Objectives Because radiofrequency catheter ablation of macro-reentrant atrial tachycardia (AT) following cardiac surgery of structural heart disease had a low successful rate and a high recurrence, we aimed to explore a successful method to solve this problem. This study was to investigate the electrophysiological mechanisms and radiofrequency catheter ablation of macro-reentrant atrial tachycardia (AT) following cardiac surgery of structural heart disease, and to test the success rate by using CARTO electroanatomic mapping.

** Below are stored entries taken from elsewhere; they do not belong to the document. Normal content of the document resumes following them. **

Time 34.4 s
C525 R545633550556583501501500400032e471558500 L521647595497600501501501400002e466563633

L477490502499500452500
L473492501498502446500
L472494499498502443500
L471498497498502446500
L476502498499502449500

Methods A total of 20 patients (16 men, aged 35 ± 13.5 years) in Shenyang Northern Hospital were studied. After determining the mechanism of macro-reentrant AT, the electroanatomic structures of the right or/and left atria during AT were constructed by using CARTO electroanatomic mapping system. To combine the results of entrainment mapping, the possible reentrant circuits of AT were analysed and the ablation lines were defined. The saline irrigated radiofrequency ablation catheter was used for ablation in all the 20 patients.
Results In the 20 patients, 16 patients had 1 form of AT and 4 patients had 2 forms. Twenty-four forms were all macro-reentrant AT confirmed by CARTO system electroanatomic mapping and entrainment. Among the 24 forms of AT, 18 forms were typical atrial flutter of the right atrium, 5 forms were incisional reentrant AT of the right atrium, and 1 form was macro-reentrant AT around the mitral annulus. Eighteen of the 20 patients had a successful ablation, including 17 of 18 forms of typical atrial flutter of the right atrium and 4 of 5 forms of incisional reentrant AT of the right atrium. During the follow-up of 12 months on the average, 17 patients with a successful ablation had no recurrence, and only 1 patient recurred as atrial fibrillation.
Conclusions CARTO three-dimensional mapping system guided catheter ablation of macro-reentrant atrial tachycardia following cardiac surgery in patients with structural heart disease had a high success rate and a low recurrence rate.